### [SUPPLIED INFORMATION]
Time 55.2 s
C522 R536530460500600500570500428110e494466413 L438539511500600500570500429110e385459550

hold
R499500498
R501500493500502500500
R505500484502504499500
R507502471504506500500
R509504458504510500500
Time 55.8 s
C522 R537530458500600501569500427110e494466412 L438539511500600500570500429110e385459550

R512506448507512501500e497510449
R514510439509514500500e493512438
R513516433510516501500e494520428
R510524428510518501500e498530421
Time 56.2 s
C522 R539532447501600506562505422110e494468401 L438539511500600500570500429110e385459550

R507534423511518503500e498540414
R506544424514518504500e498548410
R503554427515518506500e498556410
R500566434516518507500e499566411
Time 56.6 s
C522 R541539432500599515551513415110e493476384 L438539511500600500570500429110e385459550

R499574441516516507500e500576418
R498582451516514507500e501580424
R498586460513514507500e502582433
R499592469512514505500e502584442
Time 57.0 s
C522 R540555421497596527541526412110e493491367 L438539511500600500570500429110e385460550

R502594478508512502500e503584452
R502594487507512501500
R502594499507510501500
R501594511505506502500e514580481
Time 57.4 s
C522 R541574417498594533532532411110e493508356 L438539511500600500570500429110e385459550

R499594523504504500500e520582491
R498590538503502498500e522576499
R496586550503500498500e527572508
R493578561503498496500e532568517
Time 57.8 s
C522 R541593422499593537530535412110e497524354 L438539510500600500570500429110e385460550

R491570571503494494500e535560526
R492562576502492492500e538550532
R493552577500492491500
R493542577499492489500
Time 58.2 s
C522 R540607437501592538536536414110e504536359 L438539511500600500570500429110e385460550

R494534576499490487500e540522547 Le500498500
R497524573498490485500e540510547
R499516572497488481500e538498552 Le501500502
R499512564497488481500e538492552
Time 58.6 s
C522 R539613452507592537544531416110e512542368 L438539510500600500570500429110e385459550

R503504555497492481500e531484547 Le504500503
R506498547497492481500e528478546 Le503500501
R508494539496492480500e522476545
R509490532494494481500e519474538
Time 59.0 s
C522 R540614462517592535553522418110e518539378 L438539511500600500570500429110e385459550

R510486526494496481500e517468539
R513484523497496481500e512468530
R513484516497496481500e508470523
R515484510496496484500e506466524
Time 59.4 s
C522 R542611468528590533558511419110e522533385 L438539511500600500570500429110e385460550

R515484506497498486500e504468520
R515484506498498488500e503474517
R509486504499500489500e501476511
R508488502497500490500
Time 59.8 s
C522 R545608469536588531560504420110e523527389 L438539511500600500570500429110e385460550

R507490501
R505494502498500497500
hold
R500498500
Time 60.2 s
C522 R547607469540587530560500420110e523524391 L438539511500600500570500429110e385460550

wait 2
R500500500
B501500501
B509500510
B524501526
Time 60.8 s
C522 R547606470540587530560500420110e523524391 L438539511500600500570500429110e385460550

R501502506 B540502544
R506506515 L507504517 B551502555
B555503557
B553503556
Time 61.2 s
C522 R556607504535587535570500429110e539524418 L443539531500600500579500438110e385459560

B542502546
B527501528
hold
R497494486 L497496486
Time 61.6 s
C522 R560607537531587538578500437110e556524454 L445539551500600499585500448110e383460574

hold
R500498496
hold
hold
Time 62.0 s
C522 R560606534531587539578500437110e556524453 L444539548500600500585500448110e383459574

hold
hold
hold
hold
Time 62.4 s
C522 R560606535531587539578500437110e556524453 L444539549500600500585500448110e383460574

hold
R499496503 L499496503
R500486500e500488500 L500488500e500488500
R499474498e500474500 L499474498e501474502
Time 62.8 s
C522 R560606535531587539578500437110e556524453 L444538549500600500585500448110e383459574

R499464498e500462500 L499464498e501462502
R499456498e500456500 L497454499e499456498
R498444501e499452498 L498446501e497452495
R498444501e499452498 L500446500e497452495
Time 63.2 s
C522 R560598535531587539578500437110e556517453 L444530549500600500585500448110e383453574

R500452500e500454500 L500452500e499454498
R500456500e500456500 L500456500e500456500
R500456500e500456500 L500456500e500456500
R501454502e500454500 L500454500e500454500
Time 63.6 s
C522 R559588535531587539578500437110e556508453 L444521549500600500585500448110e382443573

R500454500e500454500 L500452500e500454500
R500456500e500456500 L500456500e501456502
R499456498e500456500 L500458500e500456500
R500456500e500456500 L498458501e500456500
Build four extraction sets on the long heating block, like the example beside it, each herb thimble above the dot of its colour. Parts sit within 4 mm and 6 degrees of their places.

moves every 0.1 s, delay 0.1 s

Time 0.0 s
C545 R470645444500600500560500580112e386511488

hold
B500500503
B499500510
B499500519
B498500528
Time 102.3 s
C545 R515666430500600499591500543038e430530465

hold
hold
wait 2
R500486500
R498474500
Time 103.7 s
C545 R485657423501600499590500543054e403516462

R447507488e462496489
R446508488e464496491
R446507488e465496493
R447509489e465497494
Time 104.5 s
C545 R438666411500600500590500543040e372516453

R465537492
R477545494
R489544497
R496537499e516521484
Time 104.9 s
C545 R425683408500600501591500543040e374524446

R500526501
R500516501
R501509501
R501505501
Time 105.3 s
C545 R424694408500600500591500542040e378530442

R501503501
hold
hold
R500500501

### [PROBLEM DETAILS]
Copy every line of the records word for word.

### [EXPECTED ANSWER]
Time 55.2 s
C522 R536530460500600500570500428110e494466413 L438539511500600500570500429110e385459550

hold
R499500498
R501500493500502500500
R505500484502504499500
R507502471504506500500
R509504458504510500500
Time 55.8 s
C522 R537530458500600501569500427110e494466412 L438539511500600500570500429110e385459550

R512506448507512501500e497510449
R514510439509514500500e493512438
R513516433510516501500e494520428
R510524428510518501500e498530421
Time 56.2 s
C522 R539532447501600506562505422110e494468401 L438539511500600500570500429110e385459550

R507534423511518503500e498540414
R506544424514518504500e498548410
R503554427515518506500e498556410
R500566434516518507500e499566411
Time 56.6 s
C522 R541539432500599515551513415110e493476384 L438539511500600500570500429110e385459550

R499574441516516507500e500576418
R498582451516514507500e501580424
R498586460513514507500e502582433
R499592469512514505500e502584442
Time 57.0 s
C522 R540555421497596527541526412110e493491367 L438539511500600500570500429110e385460550

R502594478508512502500e503584452
R502594487507512501500
R502594499507510501500
R501594511505506502500e514580481
Time 57.4 s
C522 R541574417498594533532532411110e493508356 L438539511500600500570500429110e385459550

R499594523504504500500e520582491
R498590538503502498500e522576499
R496586550503500498500e527572508
R493578561503498496500e532568517
Time 57.8 s
C522 R541593422499593537530535412110e497524354 L438539510500600500570500429110e385460550

R491570571503494494500e535560526
R492562576502492492500e538550532
R493552577500492491500
R493542577499492489500
Time 58.2 s
C522 R540607437501592538536536414110e504536359 L438539511500600500570500429110e385460550

R494534576499490487500e540522547 Le500498500
R497524573498490485500e540510547
R499516572497488481500e538498552 Le501500502
R499512564497488481500e538492552
Time 58.6 s
C522 R539613452507592537544531416110e512542368 L438539510500600500570500429110e385459550

R503504555497492481500e531484547 Le504500503
R506498547497492481500e528478546 Le503500501
R508494539496492480500e522476545
R509490532494494481500e519474538
Time 59.0 s
C522 R540614462517592535553522418110e518539378 L438539511500600500570500429110e385459550

R510486526494496481500e517468539
R513484523497496481500e512468530
R513484516497496481500e508470523
R515484510496496484500e506466524
Time 59.4 s
C522 R542611468528590533558511419110e522533385 L438539511500600500570500429110e385460550

R515484506497498486500e504468520
R515484506498498488500e503474517
R509486504499500489500e501476511
R508488502497500490500
Time 59.8 s
C522 R545608469536588531560504420110e523527389 L438539511500600500570500429110e385460550

R507490501
R505494502498500497500
hold
R500498500
Time 60.2 s
C522 R547607469540587530560500420110e523524391 L438539511500600500570500429110e385460550

wait 2
R500500500
B501500501
B509500510
B524501526
Time 60.8 s
C522 R547606470540587530560500420110e523524391 L438539511500600500570500429110e385460550

R501502506 B540502544
R506506515 L507504517 B551502555
B555503557
B553503556
Time 61.2 s
C522 R556607504535587535570500429110e539524418 L443539531500600500579500438110e385459560

B542502546
B527501528
hold
R497494486 L497496486
Time 61.6 s
C522 R560607537531587538578500437110e556524454 L445539551500600499585500448110e383460574

hold
R500498496
hold
hold
Time 62.0 s
C522 R560606534531587539578500437110e556524453 L444539548500600500585500448110e383459574

hold
hold
hold
hold
Time 62.4 s
C522 R560606535531587539578500437110e556524453 L444539549500600500585500448110e383460574

hold
R499496503 L499496503
R500486500e500488500 L500488500e500488500
R499474498e500474500 L499474498e501474502
Time 62.8 s
C522 R560606535531587539578500437110e556524453 L444538549500600500585500448110e383459574

R499464498e500462500 L499464498e501462502
R499456498e500456500 L497454499e499456498
R498444501e499452498 L498446501e497452495
R498444501e499452498 L500446500e497452495
Time 63.2 s
C522 R560598535531587539578500437110e556517453 L444530549500600500585500448110e383453574

R500452500e500454500 L500452500e499454498
R500456500e500456500 L500456500e500456500
R500456500e500456500 L500456500e500456500
R501454502e500454500 L500454500e500454500
Time 63.6 s
C522 R559588535531587539578500437110e556508453 L444521549500600500585500448110e382443573

R500454500e500454500 L500452500e500454500
R500456500e500456500 L500456500e501456502
R499456498e500456500 L500458500e500456500
R500456500e500456500 L498458501e500456500
Build four extraction sets on the long heating block, like the example beside it, each herb thimble above the dot of its colour. Parts sit within 4 mm and 6 degrees of their places.

moves every 0.1 s, delay 0.1 s

Time 0.0 s
C545 R470645444500600500560500580112e386511488

hold
B500500503
B499500510
B499500519
B498500528
Time 102.3 s
C545 R515666430500600499591500543038e430530465

hold
hold
wait 2
R500486500
R498474500
Time 103.7 s
C545 R485657423501600499590500543054e403516462

R447507488e462496489
R446508488e464496491
R446507488e465496493
R447509489e465497494
Time 104.5 s
C545 R438666411500600500590500543040e372516453

R465537492
R477545494
R489544497
R496537499e516521484
Time 104.9 s
C545 R425683408500600501591500543040e374524446

R500526501
R500516501
R501509501
R501505501
Time 105.3 s
C545 R424694408500600500591500542040e378530442

R501503501
hold
hold
R500500501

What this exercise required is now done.